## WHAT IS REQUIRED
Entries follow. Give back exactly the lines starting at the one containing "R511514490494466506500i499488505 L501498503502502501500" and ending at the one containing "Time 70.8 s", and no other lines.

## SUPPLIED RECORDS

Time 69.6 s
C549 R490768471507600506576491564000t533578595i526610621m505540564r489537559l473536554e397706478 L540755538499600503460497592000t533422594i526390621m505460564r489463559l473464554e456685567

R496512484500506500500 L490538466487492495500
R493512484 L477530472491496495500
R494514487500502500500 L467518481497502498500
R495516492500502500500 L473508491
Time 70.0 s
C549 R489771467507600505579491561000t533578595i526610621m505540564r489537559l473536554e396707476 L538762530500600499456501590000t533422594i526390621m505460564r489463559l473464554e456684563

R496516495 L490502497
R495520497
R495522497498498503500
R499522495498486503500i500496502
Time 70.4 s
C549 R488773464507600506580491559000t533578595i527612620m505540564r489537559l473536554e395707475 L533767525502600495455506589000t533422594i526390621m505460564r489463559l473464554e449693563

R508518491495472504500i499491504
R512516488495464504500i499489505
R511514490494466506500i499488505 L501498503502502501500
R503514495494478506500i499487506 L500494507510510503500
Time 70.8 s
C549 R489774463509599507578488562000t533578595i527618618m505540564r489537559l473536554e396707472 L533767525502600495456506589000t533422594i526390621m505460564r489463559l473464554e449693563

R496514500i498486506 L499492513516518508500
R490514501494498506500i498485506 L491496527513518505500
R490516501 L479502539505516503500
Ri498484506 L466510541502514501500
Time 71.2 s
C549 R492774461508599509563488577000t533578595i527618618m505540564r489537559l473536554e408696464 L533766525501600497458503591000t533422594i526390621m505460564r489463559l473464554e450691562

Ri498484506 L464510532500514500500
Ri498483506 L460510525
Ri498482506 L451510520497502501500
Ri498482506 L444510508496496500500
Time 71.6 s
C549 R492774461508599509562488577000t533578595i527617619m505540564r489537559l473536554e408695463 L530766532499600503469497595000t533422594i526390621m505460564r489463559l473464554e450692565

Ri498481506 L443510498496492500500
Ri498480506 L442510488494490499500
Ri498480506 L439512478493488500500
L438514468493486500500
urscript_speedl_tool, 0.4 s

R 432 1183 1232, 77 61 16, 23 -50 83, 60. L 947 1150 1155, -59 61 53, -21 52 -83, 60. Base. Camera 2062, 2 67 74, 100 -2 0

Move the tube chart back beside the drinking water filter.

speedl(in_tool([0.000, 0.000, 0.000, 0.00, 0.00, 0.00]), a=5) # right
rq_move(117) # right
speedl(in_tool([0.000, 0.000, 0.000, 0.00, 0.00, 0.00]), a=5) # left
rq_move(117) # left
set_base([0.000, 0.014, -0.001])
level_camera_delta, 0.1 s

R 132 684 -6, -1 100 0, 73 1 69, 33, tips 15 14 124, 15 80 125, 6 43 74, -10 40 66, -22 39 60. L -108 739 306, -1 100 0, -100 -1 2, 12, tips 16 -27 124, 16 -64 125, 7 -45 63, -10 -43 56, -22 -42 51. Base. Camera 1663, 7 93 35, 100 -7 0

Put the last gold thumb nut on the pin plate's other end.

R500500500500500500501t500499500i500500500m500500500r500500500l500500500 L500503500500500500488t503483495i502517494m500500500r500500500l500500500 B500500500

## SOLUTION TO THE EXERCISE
R511514490494466506500i499488505 L501498503502502501500
R503514495494478506500i499487506 L500494507510510503500
Time 70.8 s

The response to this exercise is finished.